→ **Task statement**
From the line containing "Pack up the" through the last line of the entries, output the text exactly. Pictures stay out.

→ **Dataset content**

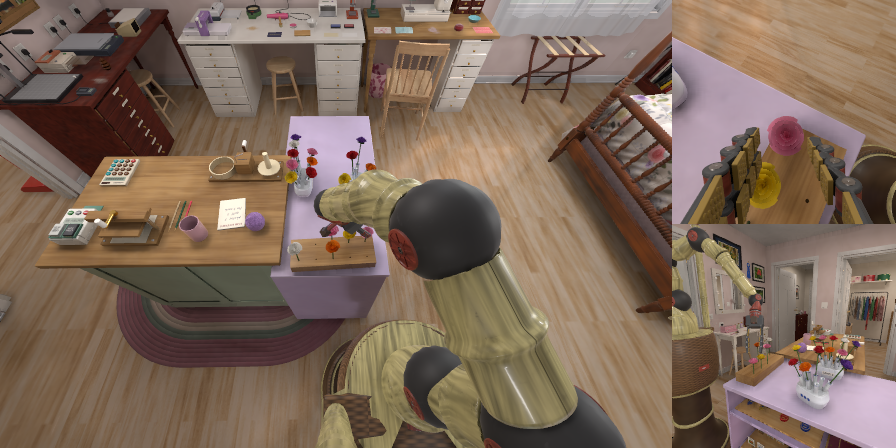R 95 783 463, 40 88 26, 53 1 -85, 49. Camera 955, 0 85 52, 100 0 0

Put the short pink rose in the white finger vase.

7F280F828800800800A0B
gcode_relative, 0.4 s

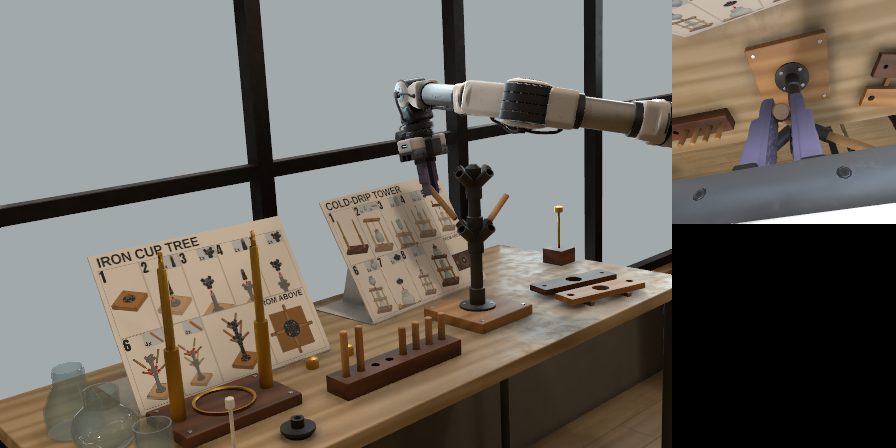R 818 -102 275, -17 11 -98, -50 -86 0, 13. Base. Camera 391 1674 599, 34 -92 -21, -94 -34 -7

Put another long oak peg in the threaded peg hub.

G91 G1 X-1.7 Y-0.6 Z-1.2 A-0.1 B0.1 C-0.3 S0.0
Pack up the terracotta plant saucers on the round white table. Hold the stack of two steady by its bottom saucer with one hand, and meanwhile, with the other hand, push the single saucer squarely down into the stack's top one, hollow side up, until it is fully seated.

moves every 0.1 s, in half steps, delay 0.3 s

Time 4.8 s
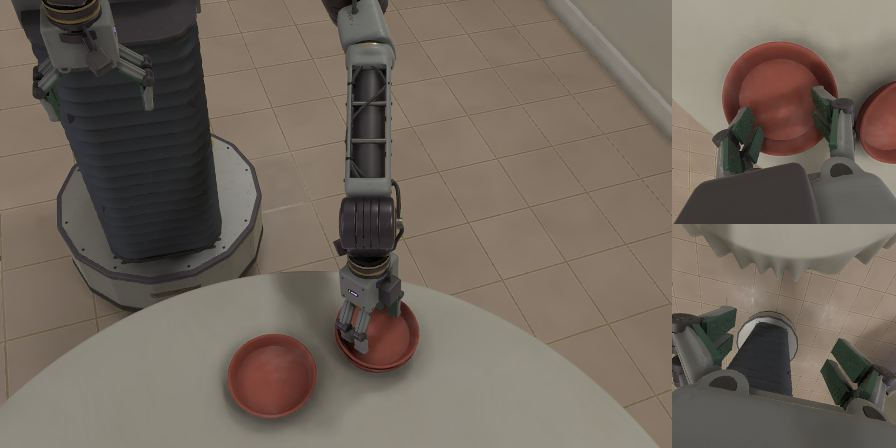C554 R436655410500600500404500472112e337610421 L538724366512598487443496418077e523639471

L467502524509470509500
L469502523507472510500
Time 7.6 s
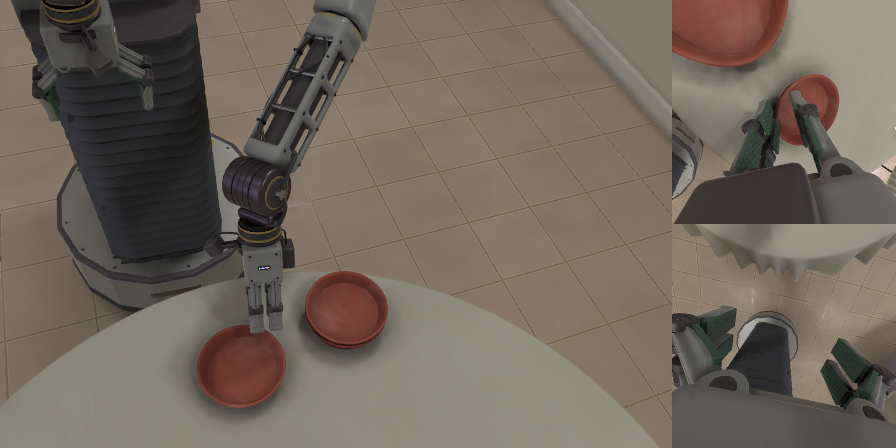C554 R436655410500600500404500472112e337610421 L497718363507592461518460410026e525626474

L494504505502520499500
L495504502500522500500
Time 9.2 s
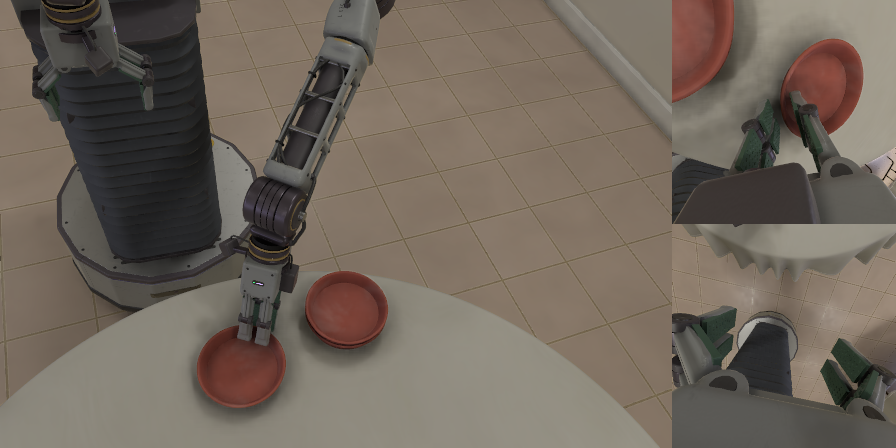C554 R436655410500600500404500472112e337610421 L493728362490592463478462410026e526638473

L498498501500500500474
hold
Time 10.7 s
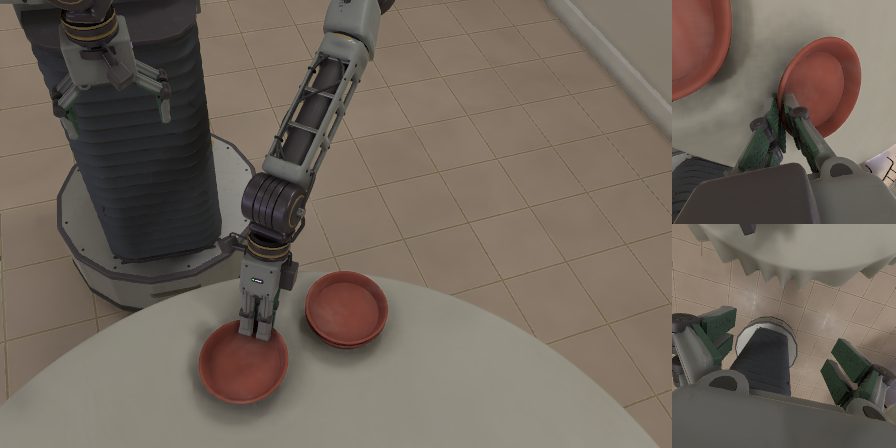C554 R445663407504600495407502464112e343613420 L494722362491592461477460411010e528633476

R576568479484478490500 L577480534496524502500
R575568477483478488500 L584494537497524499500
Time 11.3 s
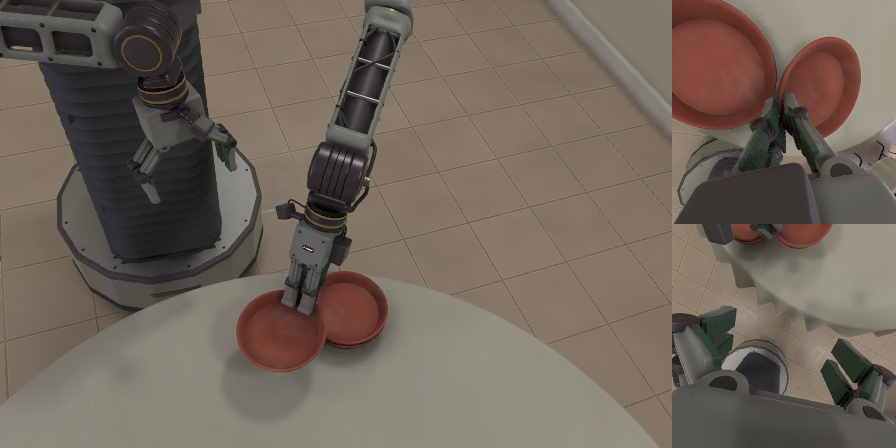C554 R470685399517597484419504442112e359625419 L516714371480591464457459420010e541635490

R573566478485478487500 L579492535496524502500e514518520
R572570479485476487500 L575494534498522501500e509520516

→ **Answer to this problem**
Pack up the terracotta plant saucers on the round white table. Hold the stack of two steady by its bottom saucer with one hand, and meanwhile, with the other hand, push the single saucer squarely down into the stack's top one, hollow side up, until it is fully seated.

moves every 0.1 s, in half steps, delay 0.3 s

Time 4.8 s
C554 R436655410500600500404500472112e337610421 L538724366512598487443496418077e523639471

L467502524509470509500
L469502523507472510500
Time 7.6 s
C554 R436655410500600500404500472112e337610421 L497718363507592461518460410026e525626474

L494504505502520499500
L495504502500522500500
Time 9.2 s
C554 R436655410500600500404500472112e337610421 L493728362490592463478462410026e526638473

L498498501500500500474
hold
Time 10.7 s
C554 R445663407504600495407502464112e343613420 L494722362491592461477460411010e528633476

R576568479484478490500 L577480534496524502500
R575568477483478488500 L584494537497524499500
Time 11.3 s
C554 R470685399517597484419504442112e359625419 L516714371480591464457459420010e541635490

R573566478485478487500 L579492535496524502500e514518520
R572570479485476487500 L575494534498522501500e509520516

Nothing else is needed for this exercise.